Siempre he considerado los espárragos como el símbolo de la Resurrección. Me recuerdan las mañanitas de abril, tan azules, en los días de la Pascua, cuando la pandilla de niños íbamos a buscar espárragos silvestres que crecían por los márgenes de los barrancos… Los espárragos eran verdes, escuálidos, espigados.
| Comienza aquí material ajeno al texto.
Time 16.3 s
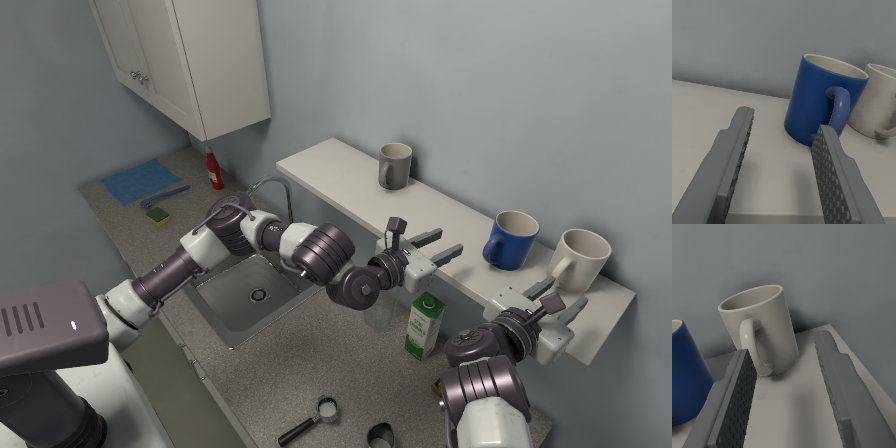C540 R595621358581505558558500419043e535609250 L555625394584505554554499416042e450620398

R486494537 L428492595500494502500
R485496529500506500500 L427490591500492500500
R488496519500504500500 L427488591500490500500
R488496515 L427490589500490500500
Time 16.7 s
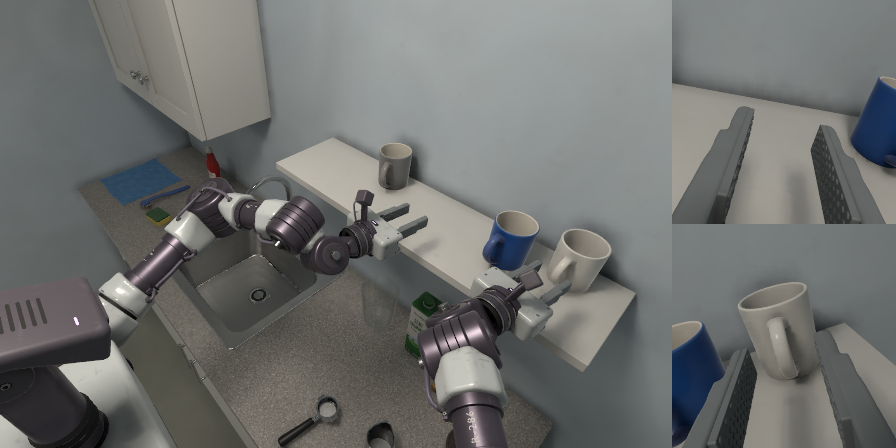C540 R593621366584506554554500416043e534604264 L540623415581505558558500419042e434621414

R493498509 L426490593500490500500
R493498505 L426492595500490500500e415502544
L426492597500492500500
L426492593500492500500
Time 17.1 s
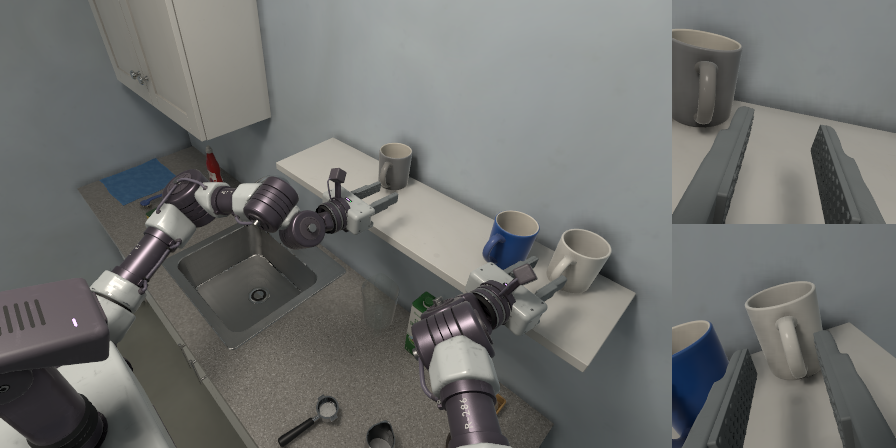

Crecían entre la maleza y las zarzas, pero están muy sabrosos cuando esa misma tarde en la excursión por el campo, después de comerte la mona, te los encontrabas dentro de la tortilla que había preparado tu madre. Manuel Vicent.

Ingredientes:

Un manojo de ajos tiernos

Un manojo de espárragos

1 patata mediana

6 huevos

Aceite de oliva Sal y pimienta

Moldes de magdalenas de silicona

Precalentamos el horno a 180ºC

Sofreímos a taquitos la patata y añadimos los espárragos troceados y los ajos tiernos Batimos los 6 huevos y añadimos el relleno, movemos y rellenamos los moldes Horneamos de 15 a 20 minutos.

Servimos en frío. Esta es una buena opción para una merienda o una cena fría.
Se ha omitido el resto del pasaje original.